I can't speak for those who have decided life is not worth living, because although stubbornness has broken me, this is just something I'm holding onto. Because I'm me, and I have decided that life is worth living, and worth being broken- over and over and over again. To me, it's just worth it.

This is some kind of other strength. This is some kind of strength when strength is absent, which doesn't make sense but hear me out- I have decided, for better or worse, that my life in all its suffering, and all its pain is worth living- and this is my choice to make.

And if you asked me why, what treasure is worth every inevitable misfortune and heartbreak- I will tell you it's because of love.

I have been broken, and I'm sure I will break again. Something I've realized these past few years, is that a life of self-preservation is sort of missing the point.

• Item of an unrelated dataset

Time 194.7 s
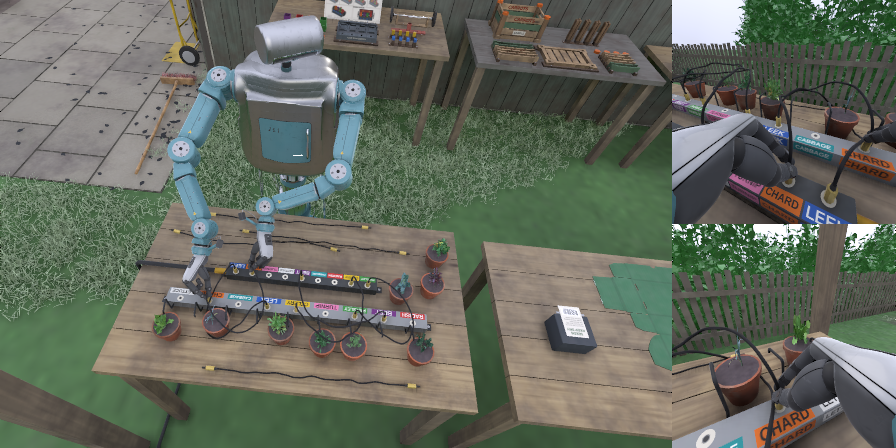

If it weren't for all the loss and destruction, big and small, it would have been impossible for me to understand the shape of these things as they have left absent impressions in my heart.

I promise you, time will leave you vulnerable… and although it might seem strange, it's really been my lack of strength which has taught me the most about where strength comes from… I am given an opportunity to experience the strength of those who love me. They lay the foundation of me with their wisdom, they scaffold the walls of my soul with their determination and they give me the support to rebuild who I am… into something new, something better and someone who is, again and again, a product of pure love.

It's easy to see how a life of perpetual building and destruction can seem like a futile effort.. but that's like looking at a two-dimensional black and white snapshot of the universe… at a very low resolution. It seems pointless because if you look at it through only one kind of lens, at one moment in time, it IS pointless.

But now as I've been broken some one billion times or more, the fabric of my beliefs, the building of who I am and what I think and what's the truth seems more and more irrelevant. Who I am today, could be gone tomorrow. It most absolutely will be. Sometimes the people that love me, the engineers of my soul, no longer love me enough to help me rebuild and I can't really blame them, because they're probably not who they once were, either. So if who I become is unpredictable as who will play a part in my 'coming to being', then what have I got to hold on to? What's the point?

What's worse, what if nobody loves you?

The thing is, just like how sometimes life isn't fair and just like how pain and suffering is inevitable, I will guarantee you you'll never be sure if anyone loves you as much as you love them… and even if they do, that will most likely change, or if you're optimistic- fluctuate- over time.

But this really shouldn't bum you out, because if it does you're not fully understanding exactly what love is… particularly, that if you really love someone, it doesn't matter if they love you back. You do it anyway. (This also applies to self-love.) It's indestructible and untouchable… it's the ONLY thing that is… because it's unconditional (and by all definitions illogical and stupid). Even if nobody loves you… it's up to you whether or not to donate your love to this world, to whoever, whenever, whatever, regardless if it's being taken or appreciated or reciprocated. It's love for the sake of love, and when you're on the receiving end of it, its serendipity, it's a blessing and you never had it coming. Its like that gust of wind in your sail… it just happened. Lucky you.

No one deserves love, but if you have it, consider yourself blessed and be grateful. And remember who you were, and how you came to be and take joy in giving love… just for the sake of giving it.

I'm kind of realizing the more I learn in my life, the stupider it sounds when I'm writing about it… but I know every day I'm alive is better because of the things I understand but can't describe very well. I am kinder today than I was yesterday. I have more love in my heart for you, who I may or may not know, than I ever thought possible.